场上所有人和丧尸的动作几乎在一瞬间都静止了。
再次从地上站起来的乌以潼,暴涨的血丝填满了他的眼睛,让他的眼前血红一片,他脸上的表情也在无法控制的痉挛、扭曲。
“……都是你…都是因为你,你没有保护好他让他受伤了……你怎么什么事都做不到……”
他低着头,不知在自言自语些什么。
但不过转瞬,他的语气又倏然暴虐恼怒了起来。
“该死该死都该死!失败品没有用的东西!全都应该去死!”
——这是他们第一次见过这么纯粹而富有毁灭感的雷暴。
几乎是在瞬间,耀眼的亮光刺入眼睛,整个地下空间霎时全然变成了纯白的地狱,雷蛇狂舞,电光如瀑,每一次的白光闪烁间似乎连世界都随之扭曲了一下。

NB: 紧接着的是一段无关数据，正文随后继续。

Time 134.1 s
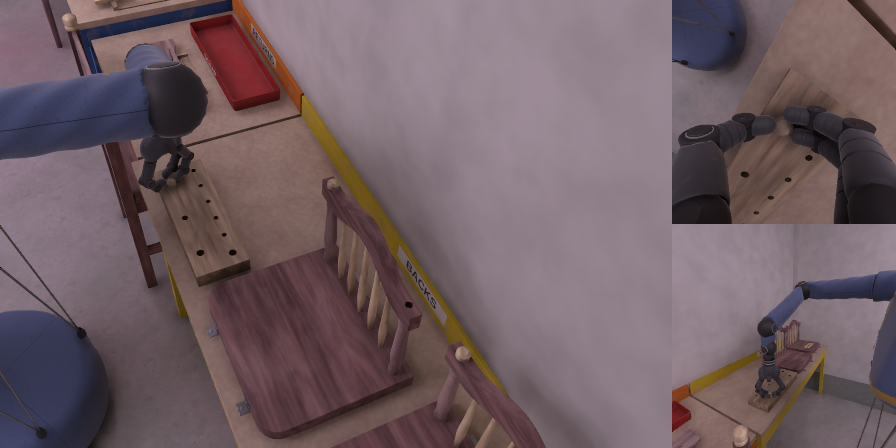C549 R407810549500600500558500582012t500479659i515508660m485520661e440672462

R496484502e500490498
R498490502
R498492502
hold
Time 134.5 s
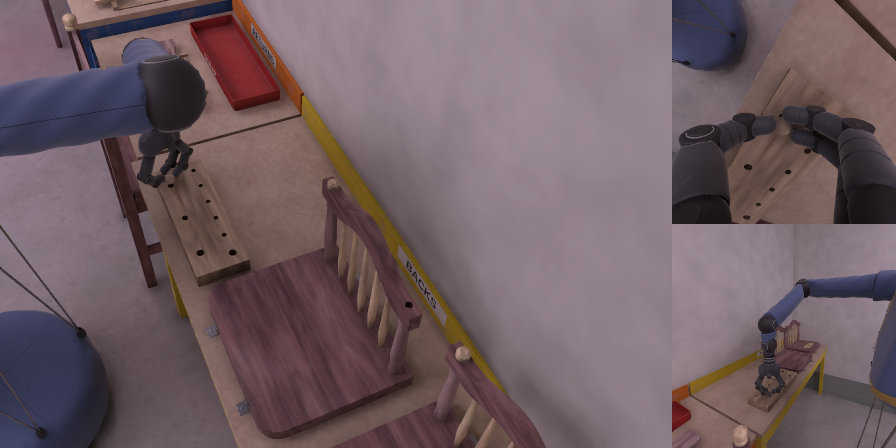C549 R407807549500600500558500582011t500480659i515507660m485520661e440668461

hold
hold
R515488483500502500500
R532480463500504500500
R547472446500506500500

巨大的雷声咆哮完全掩盖住了丧尸濒死时尖叫,等他们再次睁开眼睛时,看见的便是漂浮在空中的尘灰,和天花板上厚重的焦炭,正一片片地掉落在地上。
“………”
说不出的震撼与畏惧。
——薛雅当时是被身旁的薛林及时拉了一把,才险险躲开了与她擦肩而过的巨大电流。
危机过后她心有戚戚地看了过去,却发现那位强大的根本不像是人类的异能者,正缓缓抬步向他们走来。
乌以潼的眼睛里此时像是根本融不进去一点光,眼底黑漆漆一片看不清情绪。
他像是已经没有了理智,浑身只充斥着最原始的杀/戮欲/望……看着他们的眼神,似乎跟他方才消灭那只变异丧尸时无异。
有人忍不住退后半步。
只是那道冰冷如野兽一般的危险目光却是忽然越过了他们,直直看向了他们身后,不知道在想些什么的沈栖。